Spark

How emerging technologies amplify racism—even when they're intended to be neutral

Ruha Benjamin's book, Race After Technology: Abolitionist Tools for the New Jim Code, explains how even attempts to address racial bias can actually amplify it.

"One of the things I'm trying to do with this book is to explode what we think of as technology."

People take part in an 'All Black Lives Matter' march in Hollywood, California (Damian Dovarganes/The Associated Press)

If you've seen the movie The Matrix, you might  remember the 'cat scene': Neo, (played by Keanu Reeves) and his fellow rebels are in the matrix—the artificial world created by machines to enslave humans. Neo sees a black cat cross his path. 

And then the same black cat passes by again.

Neo mistakes it for a deja vu. But the rebels know it as a 'glitch', a hiccup that happens when their machine overlords change something in the matrix. It's a glimpse behind the curtain to the oppressive reality.

The Matrix analogy is just one example in Ruha Benjamin's book, Race After Technology: Abolitionist Tools for the New Jim Code

In it, she argues that far from being neutral, our technologies carry deep biases. They can support, conceal, and propagate systemic racism.

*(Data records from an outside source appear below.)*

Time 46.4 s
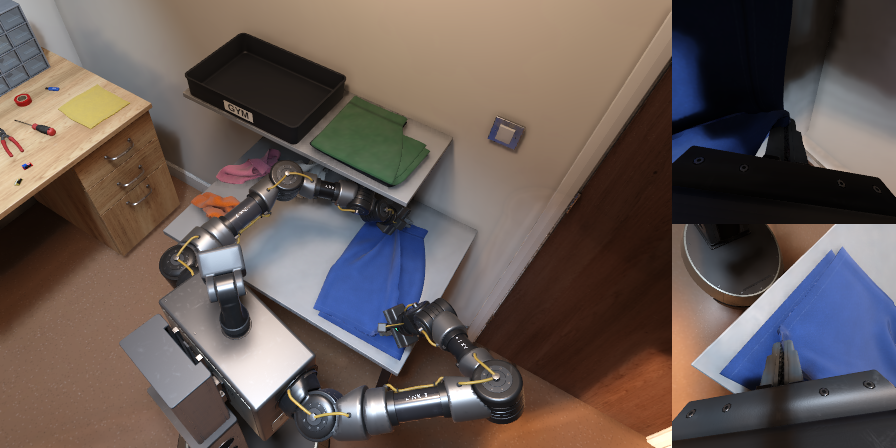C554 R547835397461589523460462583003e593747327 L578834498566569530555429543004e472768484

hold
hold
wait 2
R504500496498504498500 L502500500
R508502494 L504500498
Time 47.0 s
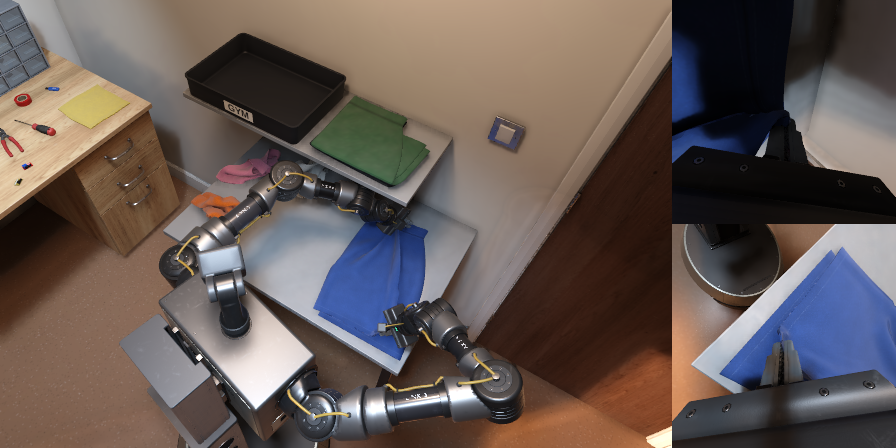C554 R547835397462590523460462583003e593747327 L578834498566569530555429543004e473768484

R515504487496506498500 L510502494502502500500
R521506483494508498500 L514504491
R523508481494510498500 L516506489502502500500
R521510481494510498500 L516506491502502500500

The thing is, our technologies don't need individual technologists with racist intent. Technologies are cultural, political products and they often reflect the society they come out of. 
Ruha Benjamin (Courtesy Ruha Benjamin)

Benjamin spoke with Spark host Nora Young about her book.

Here's part of their conversation.

Can you talk a little bit about what we know about the problems with facial recognition technology?

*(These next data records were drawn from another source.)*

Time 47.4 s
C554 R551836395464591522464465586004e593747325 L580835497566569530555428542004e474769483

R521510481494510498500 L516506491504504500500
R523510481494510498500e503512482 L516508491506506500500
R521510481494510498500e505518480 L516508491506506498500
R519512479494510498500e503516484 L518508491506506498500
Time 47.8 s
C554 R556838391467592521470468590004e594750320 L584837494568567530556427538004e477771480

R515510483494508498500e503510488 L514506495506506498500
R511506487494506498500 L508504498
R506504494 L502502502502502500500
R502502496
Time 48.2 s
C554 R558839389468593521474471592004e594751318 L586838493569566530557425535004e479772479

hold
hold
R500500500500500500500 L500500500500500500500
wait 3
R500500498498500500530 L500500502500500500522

[Research has shown that] not only are most of these systems faulty at detecting people with darker skin, they also are known to misgender Black women in particular, and a lot of that has to do with the training data that goes into teaching algorithms how to detect individuals. And so at a strictly technical level they often are incorrect, but also because of the larger context in which Black people and Black communities are over-policed it increases the likelihood that we are going to have false positives.

For example at UCLA the administration was considering adopting a facial recognition system that would detect students, faculty, and staff as they came on campus, as a way to deter intruders and people who didn't belong. But a digital rights nonprofit called Fight for the Future studied the recognition system that UCLA was going to adopt, and found that fifty eight false positive matches of students and faculty were tagging these people as likely criminals—and that the vast majority of them were Black and brown people. 
(Polity Press)

And so it's not just police use of it, but across our institutions: educational, healthcare. We have to be wary of the idea that these systems are accurate and neutral, but also of the way that they reinforce racist forms of policing and surveillance.

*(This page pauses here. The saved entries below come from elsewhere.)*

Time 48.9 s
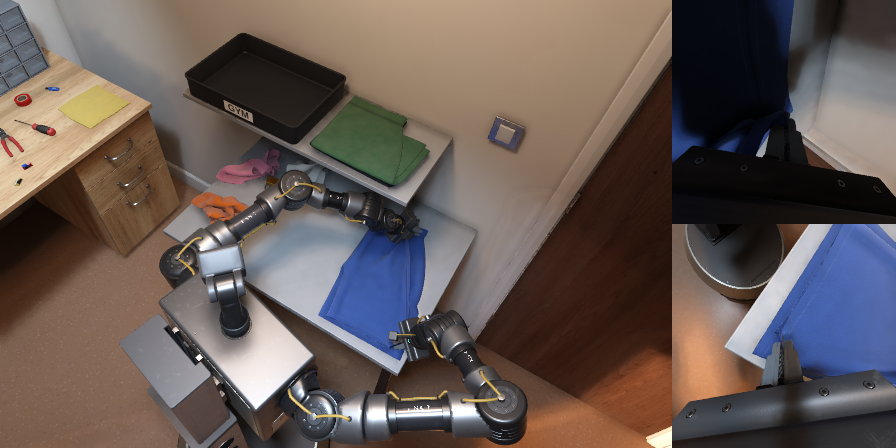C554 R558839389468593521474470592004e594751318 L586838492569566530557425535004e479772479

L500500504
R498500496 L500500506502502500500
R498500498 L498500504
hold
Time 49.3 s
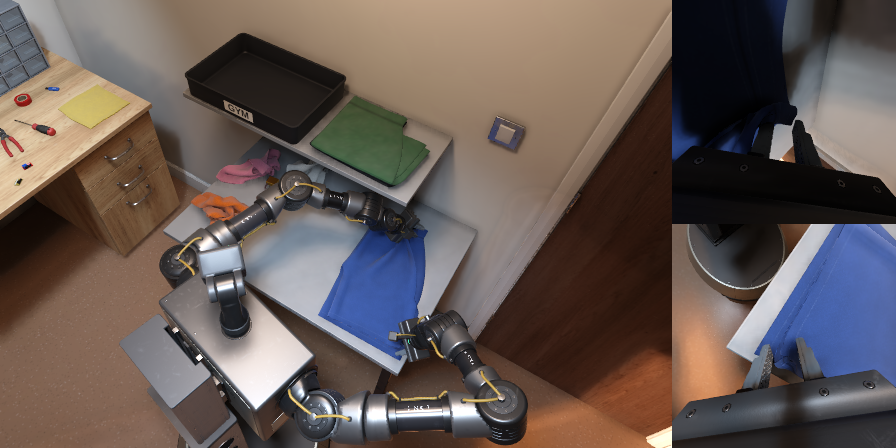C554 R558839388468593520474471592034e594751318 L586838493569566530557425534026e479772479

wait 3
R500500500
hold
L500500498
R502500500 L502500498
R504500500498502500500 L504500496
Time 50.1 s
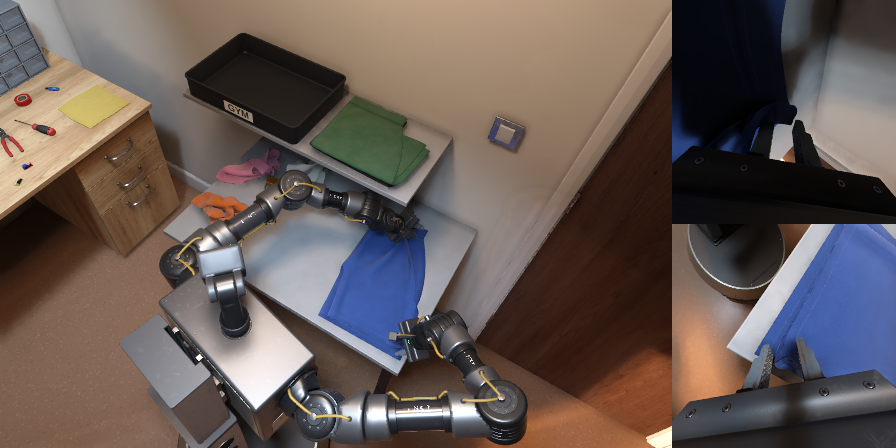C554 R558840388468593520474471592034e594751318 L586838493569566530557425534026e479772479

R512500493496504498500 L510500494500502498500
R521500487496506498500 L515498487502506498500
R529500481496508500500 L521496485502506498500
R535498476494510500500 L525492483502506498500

RELATED: From racial profiling to #BlackLivesMatter: Technology, oppression and expression


That kind of example is often used as an argument for why tech companies need more diverse teams. Is it as simple as that, or is that a necessary but not sufficient condition to address this kind of problem?

It's important. We have to think about who's behind the screens right now. We have a narrow slice of humanity in terms of gender, race, class, nationality, language who are designing the digital infrastructure that the rest of us have to deal with. So certainly diversifying that process is important but definitely not sufficient.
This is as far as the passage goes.